红宝石日期差异整合

Question

我正在开展一个项目，我必须计算员工之前的总体经费。所以，让我们说一名员工工作

Company 1 - 11th Feb 2008 to 23rd Feb 2010
Company 2 - 14 May 2010 to 17 Oct 2014
Company 3 - 22 Dec 2014 to 14 Jan 2017

我希望能够对这三行的日期进行差异，这将使我在开始日期和结束日期中有所不同，然后将这三个日期加在一起以获得总工作天数。但我遇到的问题是我希望能够显示类似

的总体验

7年，3个月和14天。

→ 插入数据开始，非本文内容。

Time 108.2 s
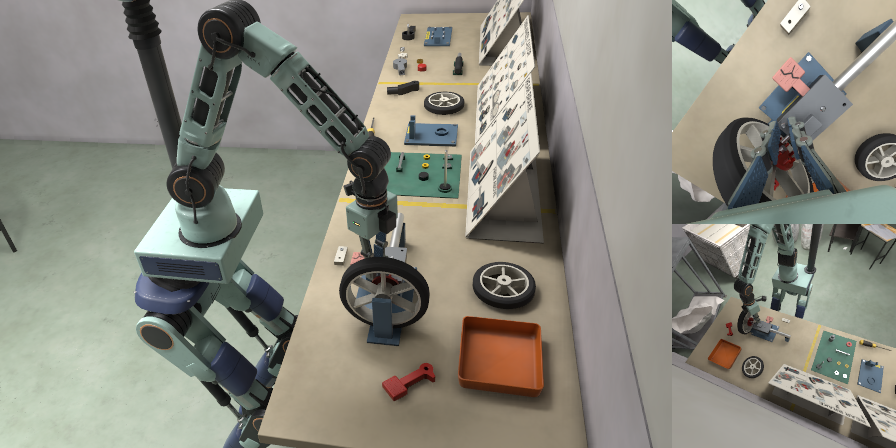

在时间差异的文字格式。

关于如何实现这一目标的任何想法。

由于

Answer 1

这是一个纯粹的Ruby答案。

<强>代码

require 'date'

R1 = /
     \s*-\s*   # match a hypen optionally surrounded by whitespace
     |         # or
     \s*to\s*  # match 'to' optionally surrounded by whitespace
     /x        # free-spacing regex definition mode

R2 = /st|nd|rd|th # match one of the four pairs of letters
     /x

def total_days(data)    
  data.lines.reduce(0) do |tot, str|
    start_date, end_date = str.
      chomp.
      split(R1).
      drop(1).
      map { |s| Date.strptime(s.sub(R2, ''), '%d %b %Y') }
    tot + (end_date - start_date).to_i
  end
end

示例

data =<<-_
Company 1 - 11th Feb 2008 to 23rd Feb 2010
Company 2 - 14 May 2010 to 17 Oct 2014
Company 3 - 22 Dec 2014 to 14 Jan 2017
_

total_days(data)
  #=> 3114

<强>解释

请参阅Date::strptime和（日期格式代码）DateTime#strftime。

步骤如下。

a = data.lines
  #=> ["Company 1 - 11th Feb 2008 to 23rd Feb 2010\n",
  #    "Company 2 - 14 May 2010 to 17 Oct 2014\n",
  #    "Company 3 - 22 Dec 2014 to 14 Jan 2017\n"] 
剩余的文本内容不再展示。